А ведь ему было там совсем не сладко. Теперь он видел ее только по воскресеньям. Она долго прихорашивалась перед зеркалом, когда они шли на прогулку.
– Она водила меня в зоопарк в конце бульвара Лоншан. Покупала печенье и пиволо.
Я понятия не имела, что такое эти пиволо. Спросить боялась. Может быть, простой лед на палочке, который просто сосут. Какая разница! Он смотрел, как его мать надевает чулки и шелковое белье, а потом критически оглядывает себя в зеркале. Спрашивает его мнение. Он кидается к ней, прижимается к ее животу, обнимает изо всех сил. Она была самой красивой в мире. Да что я говорю?
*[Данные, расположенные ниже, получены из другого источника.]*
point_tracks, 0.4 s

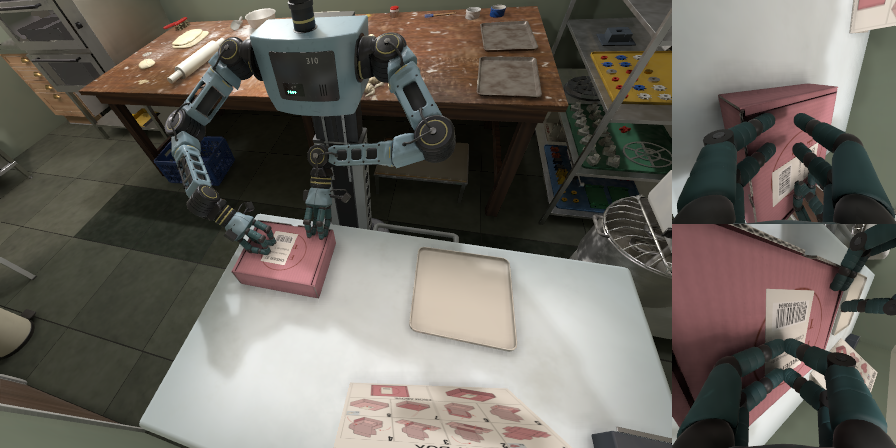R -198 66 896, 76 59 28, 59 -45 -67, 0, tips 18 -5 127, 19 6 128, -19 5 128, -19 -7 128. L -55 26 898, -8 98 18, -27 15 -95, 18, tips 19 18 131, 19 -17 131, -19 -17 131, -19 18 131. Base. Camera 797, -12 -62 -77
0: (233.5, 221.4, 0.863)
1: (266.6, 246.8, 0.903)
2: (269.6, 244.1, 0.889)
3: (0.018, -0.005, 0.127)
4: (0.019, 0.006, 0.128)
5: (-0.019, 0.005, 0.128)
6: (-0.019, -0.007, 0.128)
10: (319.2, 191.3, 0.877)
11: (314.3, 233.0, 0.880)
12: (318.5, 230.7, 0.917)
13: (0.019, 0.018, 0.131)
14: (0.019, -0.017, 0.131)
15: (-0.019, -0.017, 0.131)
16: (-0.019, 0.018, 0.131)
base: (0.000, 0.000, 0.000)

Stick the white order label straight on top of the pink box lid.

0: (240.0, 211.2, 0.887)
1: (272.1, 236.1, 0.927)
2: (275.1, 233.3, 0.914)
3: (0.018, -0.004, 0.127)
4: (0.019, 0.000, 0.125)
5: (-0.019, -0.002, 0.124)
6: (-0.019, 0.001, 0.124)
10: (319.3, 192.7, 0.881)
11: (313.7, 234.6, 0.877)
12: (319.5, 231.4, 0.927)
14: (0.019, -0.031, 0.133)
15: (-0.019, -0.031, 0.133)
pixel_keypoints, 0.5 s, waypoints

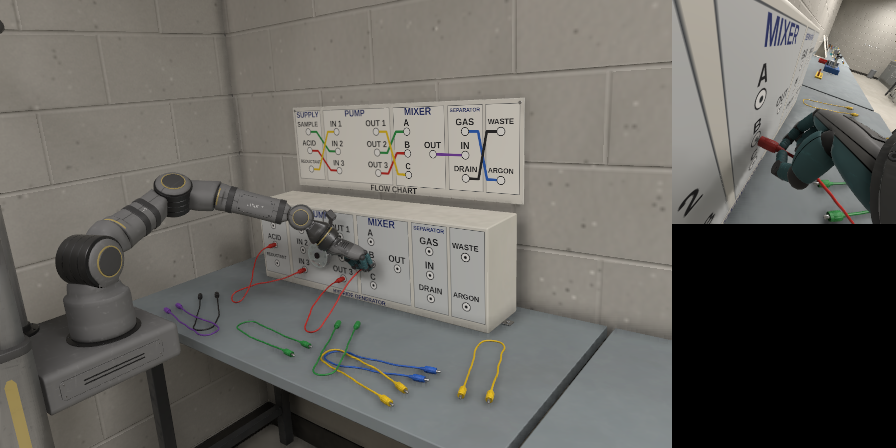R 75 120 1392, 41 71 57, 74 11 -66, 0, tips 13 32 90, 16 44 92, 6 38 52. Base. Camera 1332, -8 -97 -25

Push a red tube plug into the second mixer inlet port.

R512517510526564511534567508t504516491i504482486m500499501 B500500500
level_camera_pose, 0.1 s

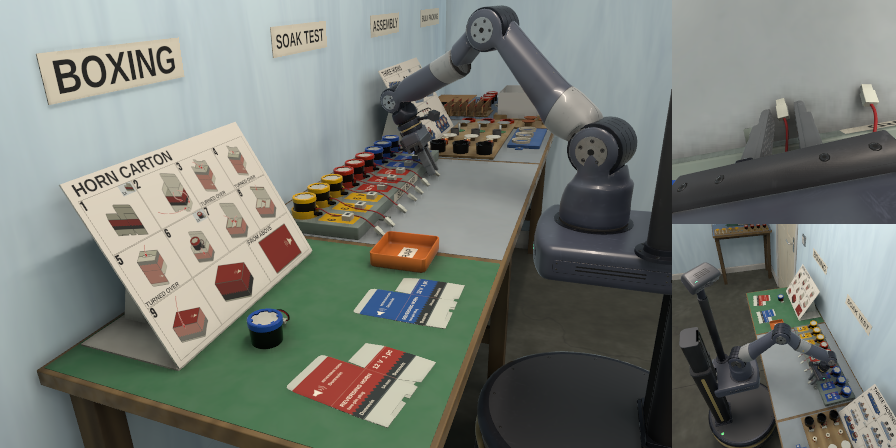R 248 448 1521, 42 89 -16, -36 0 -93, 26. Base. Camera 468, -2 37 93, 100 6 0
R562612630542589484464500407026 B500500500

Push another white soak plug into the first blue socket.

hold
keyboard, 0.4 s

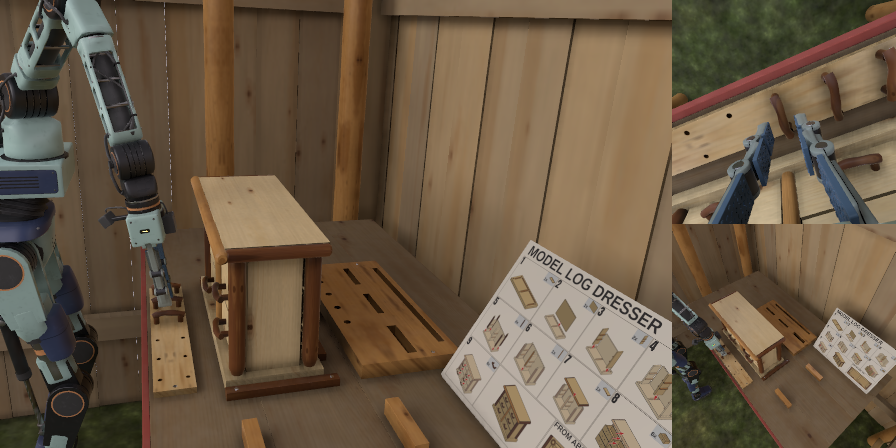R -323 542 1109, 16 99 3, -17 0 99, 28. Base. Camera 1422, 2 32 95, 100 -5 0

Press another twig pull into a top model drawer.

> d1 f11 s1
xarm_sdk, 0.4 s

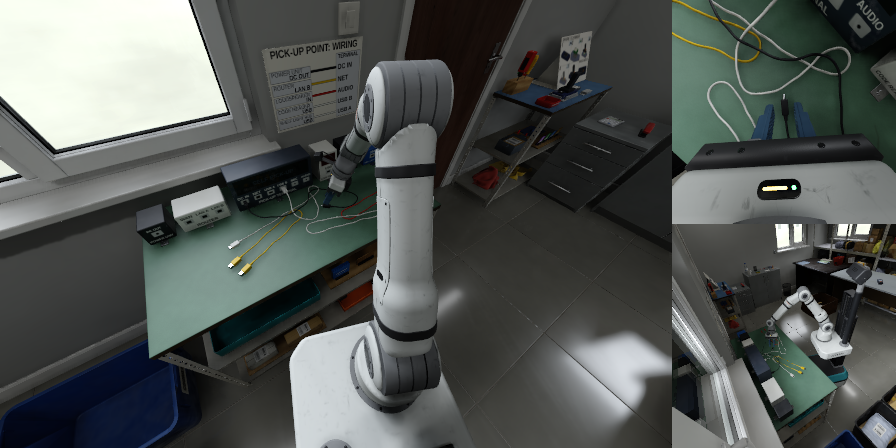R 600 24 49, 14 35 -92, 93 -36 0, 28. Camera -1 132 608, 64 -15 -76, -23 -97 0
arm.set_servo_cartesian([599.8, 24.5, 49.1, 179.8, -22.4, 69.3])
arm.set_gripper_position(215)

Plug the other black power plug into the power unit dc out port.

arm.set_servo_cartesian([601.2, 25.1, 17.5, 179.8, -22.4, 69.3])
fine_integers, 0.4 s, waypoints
Она одна была лучше всех женщин в мире – красавиц и дурнушек, добрых и злых, пахла парным молоком и цветочными духами. Он будто гвозди в меня вбивал, говорил, будто я была полной дебилкой:
– Понимаешь, чулки, кружева – это так красиво, так женственно, я всю жизнь не могу их забыть. Я люблю женственность, вовсе я не развратник!
Я говорила ему, что он вовсе не развратник. Если бы ему было приятно, я бы вообще сказала, что у него нимб над головой. Что меня больше всего умиляло, когда он рассказывал свои истории, так это смотреть в его глаза и на губы. Он мог нести любую ахинею. Я совсем голову потеряла. Хоть и впервые, но сразу ясно. Мне так хотелось, чтобы он увидел меня, как я есть, – белокожей с пушистыми волосами… Какие только глупости ни лезут в голову, когда остаешься одна. Мой выходной выпадал на следующий четверг. Я старалась об этом не думать.